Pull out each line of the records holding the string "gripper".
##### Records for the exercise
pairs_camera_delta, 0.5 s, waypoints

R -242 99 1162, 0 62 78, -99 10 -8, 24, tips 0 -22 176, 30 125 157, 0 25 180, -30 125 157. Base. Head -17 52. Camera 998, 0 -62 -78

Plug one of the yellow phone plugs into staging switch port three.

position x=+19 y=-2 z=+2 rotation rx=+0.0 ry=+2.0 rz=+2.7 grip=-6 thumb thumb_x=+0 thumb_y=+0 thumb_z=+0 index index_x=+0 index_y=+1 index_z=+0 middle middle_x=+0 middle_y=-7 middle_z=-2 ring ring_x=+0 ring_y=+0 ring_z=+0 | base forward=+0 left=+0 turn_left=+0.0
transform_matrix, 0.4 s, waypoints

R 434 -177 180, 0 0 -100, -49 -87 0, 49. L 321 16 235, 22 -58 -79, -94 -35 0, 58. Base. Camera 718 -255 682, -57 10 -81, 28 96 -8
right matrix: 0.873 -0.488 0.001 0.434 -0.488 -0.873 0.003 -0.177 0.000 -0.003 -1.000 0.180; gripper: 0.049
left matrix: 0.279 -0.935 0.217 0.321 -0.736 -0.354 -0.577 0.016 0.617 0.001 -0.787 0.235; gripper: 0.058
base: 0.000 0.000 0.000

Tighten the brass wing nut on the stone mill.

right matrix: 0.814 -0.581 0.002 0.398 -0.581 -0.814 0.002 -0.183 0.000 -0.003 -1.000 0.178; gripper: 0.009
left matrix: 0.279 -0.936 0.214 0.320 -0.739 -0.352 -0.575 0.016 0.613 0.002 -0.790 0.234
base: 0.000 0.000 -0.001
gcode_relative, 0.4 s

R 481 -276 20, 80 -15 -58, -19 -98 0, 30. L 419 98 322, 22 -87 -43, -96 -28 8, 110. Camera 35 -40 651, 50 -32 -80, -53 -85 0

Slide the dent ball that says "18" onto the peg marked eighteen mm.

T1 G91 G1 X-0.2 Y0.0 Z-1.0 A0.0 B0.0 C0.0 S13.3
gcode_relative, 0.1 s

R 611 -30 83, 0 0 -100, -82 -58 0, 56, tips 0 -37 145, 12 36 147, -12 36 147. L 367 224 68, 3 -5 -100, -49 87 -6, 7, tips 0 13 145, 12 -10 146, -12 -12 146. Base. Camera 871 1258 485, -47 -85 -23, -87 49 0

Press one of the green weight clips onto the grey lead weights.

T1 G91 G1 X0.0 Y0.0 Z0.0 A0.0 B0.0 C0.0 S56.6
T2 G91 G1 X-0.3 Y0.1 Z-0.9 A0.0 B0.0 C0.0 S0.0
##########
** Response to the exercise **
right matrix: 0.873 -0.488 0.001 0.434 -0.488 -0.873 0.003 -0.177 0.000 -0.003 -1.000 0.180; gripper: 0.049
left matrix: 0.279 -0.935 0.217 0.321 -0.736 -0.354 -0.577 0.016 0.617 0.001 -0.787 0.235; gripper: 0.058
right matrix: 0.814 -0.581 0.002 0.398 -0.581 -0.814 0.002 -0.183 0.000 -0.003 -1.000 0.178; gripper: 0.009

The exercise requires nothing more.